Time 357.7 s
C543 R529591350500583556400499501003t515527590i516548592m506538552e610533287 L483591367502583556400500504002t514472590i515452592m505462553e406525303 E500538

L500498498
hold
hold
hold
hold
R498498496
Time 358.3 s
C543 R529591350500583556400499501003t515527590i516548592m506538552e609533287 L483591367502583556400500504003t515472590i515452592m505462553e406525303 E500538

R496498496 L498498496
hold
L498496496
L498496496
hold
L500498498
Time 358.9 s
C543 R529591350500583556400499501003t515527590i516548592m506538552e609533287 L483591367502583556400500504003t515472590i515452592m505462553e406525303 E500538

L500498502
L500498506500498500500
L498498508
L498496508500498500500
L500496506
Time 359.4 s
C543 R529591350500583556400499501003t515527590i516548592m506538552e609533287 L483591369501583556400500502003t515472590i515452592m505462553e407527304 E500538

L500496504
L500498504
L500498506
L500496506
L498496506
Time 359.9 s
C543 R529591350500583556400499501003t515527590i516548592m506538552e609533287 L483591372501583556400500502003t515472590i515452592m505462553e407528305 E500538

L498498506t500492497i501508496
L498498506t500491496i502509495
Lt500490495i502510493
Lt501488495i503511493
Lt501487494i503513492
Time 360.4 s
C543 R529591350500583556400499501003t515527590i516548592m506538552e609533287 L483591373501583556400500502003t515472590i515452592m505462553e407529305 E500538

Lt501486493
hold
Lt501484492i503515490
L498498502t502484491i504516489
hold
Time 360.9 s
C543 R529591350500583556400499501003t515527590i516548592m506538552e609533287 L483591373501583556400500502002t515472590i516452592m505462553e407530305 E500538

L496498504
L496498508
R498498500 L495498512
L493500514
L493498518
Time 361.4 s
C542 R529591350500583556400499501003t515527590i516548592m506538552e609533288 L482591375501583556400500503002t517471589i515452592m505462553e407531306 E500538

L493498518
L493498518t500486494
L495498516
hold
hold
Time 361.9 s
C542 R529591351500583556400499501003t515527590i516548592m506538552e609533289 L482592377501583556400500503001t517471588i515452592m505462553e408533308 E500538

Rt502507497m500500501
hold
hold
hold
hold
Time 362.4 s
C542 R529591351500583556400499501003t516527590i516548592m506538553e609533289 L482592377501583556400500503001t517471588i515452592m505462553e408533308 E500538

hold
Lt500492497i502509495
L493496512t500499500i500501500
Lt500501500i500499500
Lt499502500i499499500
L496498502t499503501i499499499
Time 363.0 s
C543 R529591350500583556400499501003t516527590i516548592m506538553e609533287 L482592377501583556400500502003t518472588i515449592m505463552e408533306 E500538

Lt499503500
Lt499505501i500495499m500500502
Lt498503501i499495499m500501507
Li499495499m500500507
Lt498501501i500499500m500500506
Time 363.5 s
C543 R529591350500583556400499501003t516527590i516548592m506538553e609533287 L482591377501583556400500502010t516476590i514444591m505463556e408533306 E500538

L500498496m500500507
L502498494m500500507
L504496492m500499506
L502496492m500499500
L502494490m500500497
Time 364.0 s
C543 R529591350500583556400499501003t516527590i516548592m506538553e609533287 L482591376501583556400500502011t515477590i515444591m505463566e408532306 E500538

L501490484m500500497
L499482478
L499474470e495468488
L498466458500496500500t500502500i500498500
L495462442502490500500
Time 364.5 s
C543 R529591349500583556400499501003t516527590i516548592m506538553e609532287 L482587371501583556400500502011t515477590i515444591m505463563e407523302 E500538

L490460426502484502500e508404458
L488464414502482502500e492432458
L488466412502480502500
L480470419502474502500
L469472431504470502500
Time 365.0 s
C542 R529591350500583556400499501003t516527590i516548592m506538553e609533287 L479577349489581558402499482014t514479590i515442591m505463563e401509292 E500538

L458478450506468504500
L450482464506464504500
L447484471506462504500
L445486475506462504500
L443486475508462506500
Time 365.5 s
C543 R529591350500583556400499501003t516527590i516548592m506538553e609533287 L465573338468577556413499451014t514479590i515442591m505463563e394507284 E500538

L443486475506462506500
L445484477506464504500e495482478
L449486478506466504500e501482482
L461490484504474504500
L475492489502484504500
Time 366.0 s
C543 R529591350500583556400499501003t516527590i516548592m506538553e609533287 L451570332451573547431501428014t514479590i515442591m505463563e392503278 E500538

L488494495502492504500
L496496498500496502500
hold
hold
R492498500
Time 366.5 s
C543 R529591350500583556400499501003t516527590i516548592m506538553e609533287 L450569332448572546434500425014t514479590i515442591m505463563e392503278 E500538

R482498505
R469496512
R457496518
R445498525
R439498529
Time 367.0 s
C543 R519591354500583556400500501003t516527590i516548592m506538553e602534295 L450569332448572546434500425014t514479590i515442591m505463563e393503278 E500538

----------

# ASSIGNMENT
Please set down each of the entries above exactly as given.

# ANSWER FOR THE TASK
Time 357.7 s
C543 R529591350500583556400499501003t515527590i516548592m506538552e610533287 L483591367502583556400500504002t514472590i515452592m505462553e406525303 E500538

L500498498
hold
hold
hold
hold
R498498496
Time 358.3 s
C543 R529591350500583556400499501003t515527590i516548592m506538552e609533287 L483591367502583556400500504003t515472590i515452592m505462553e406525303 E500538

R496498496 L498498496
hold
L498496496
L498496496
hold
L500498498
Time 358.9 s
C543 R529591350500583556400499501003t515527590i516548592m506538552e609533287 L483591367502583556400500504003t515472590i515452592m505462553e406525303 E500538

L500498502
L500498506500498500500
L498498508
L498496508500498500500
L500496506
Time 359.4 s
C543 R529591350500583556400499501003t515527590i516548592m506538552e609533287 L483591369501583556400500502003t515472590i515452592m505462553e407527304 E500538

L500496504
L500498504
L500498506
L500496506
L498496506
Time 359.9 s
C543 R529591350500583556400499501003t515527590i516548592m506538552e609533287 L483591372501583556400500502003t515472590i515452592m505462553e407528305 E500538

L498498506t500492497i501508496
L498498506t500491496i502509495
Lt500490495i502510493
Lt501488495i503511493
Lt501487494i503513492
Time 360.4 s
C543 R529591350500583556400499501003t515527590i516548592m506538552e609533287 L483591373501583556400500502003t515472590i515452592m505462553e407529305 E500538

Lt501486493
hold
Lt501484492i503515490
L498498502t502484491i504516489
hold
Time 360.9 s
C543 R529591350500583556400499501003t515527590i516548592m506538552e609533287 L483591373501583556400500502002t515472590i516452592m505462553e407530305 E500538

L496498504
L496498508
R498498500 L495498512
L493500514
L493498518
Time 361.4 s
C542 R529591350500583556400499501003t515527590i516548592m506538552e609533288 L482591375501583556400500503002t517471589i515452592m505462553e407531306 E500538

L493498518
L493498518t500486494
L495498516
hold
hold
Time 361.9 s
C542 R529591351500583556400499501003t515527590i516548592m506538552e609533289 L482592377501583556400500503001t517471588i515452592m505462553e408533308 E500538

Rt502507497m500500501
hold
hold
hold
hold
Time 362.4 s
C542 R529591351500583556400499501003t516527590i516548592m506538553e609533289 L482592377501583556400500503001t517471588i515452592m505462553e408533308 E500538

hold
Lt500492497i502509495
L493496512t500499500i500501500
Lt500501500i500499500
Lt499502500i499499500
L496498502t499503501i499499499
Time 363.0 s
C543 R529591350500583556400499501003t516527590i516548592m506538553e609533287 L482592377501583556400500502003t518472588i515449592m505463552e408533306 E500538

Lt499503500
Lt499505501i500495499m500500502
Lt498503501i499495499m500501507
Li499495499m500500507
Lt498501501i500499500m500500506
Time 363.5 s
C543 R529591350500583556400499501003t516527590i516548592m506538553e609533287 L482591377501583556400500502010t516476590i514444591m505463556e408533306 E500538

L500498496m500500507
L502498494m500500507
L504496492m500499506
L502496492m500499500
L502494490m500500497
Time 364.0 s
C543 R529591350500583556400499501003t516527590i516548592m506538553e609533287 L482591376501583556400500502011t515477590i515444591m505463566e408532306 E500538

L501490484m500500497
L499482478
L499474470e495468488
L498466458500496500500t500502500i500498500
L495462442502490500500
Time 364.5 s
C543 R529591349500583556400499501003t516527590i516548592m506538553e609532287 L482587371501583556400500502011t515477590i515444591m505463563e407523302 E500538

L490460426502484502500e508404458
L488464414502482502500e492432458
L488466412502480502500
L480470419502474502500
L469472431504470502500
Time 365.0 s
C542 R529591350500583556400499501003t516527590i516548592m506538553e609533287 L479577349489581558402499482014t514479590i515442591m505463563e401509292 E500538

L458478450506468504500
L450482464506464504500
L447484471506462504500
L445486475506462504500
L443486475508462506500
Time 365.5 s
C543 R529591350500583556400499501003t516527590i516548592m506538553e609533287 L465573338468577556413499451014t514479590i515442591m505463563e394507284 E500538

L443486475506462506500
L445484477506464504500e495482478
L449486478506466504500e501482482
L461490484504474504500
L475492489502484504500
Time 366.0 s
C543 R529591350500583556400499501003t516527590i516548592m506538553e609533287 L451570332451573547431501428014t514479590i515442591m505463563e392503278 E500538

L488494495502492504500
L496496498500496502500
hold
hold
R492498500
Time 366.5 s
C543 R529591350500583556400499501003t516527590i516548592m506538553e609533287 L450569332448572546434500425014t514479590i515442591m505463563e392503278 E500538

R482498505
R469496512
R457496518
R445498525
R439498529
Time 367.0 s
C543 R519591354500583556400500501003t516527590i516548592m506538553e602534295 L450569332448572546434500425014t514479590i515442591m505463563e393503278 E500538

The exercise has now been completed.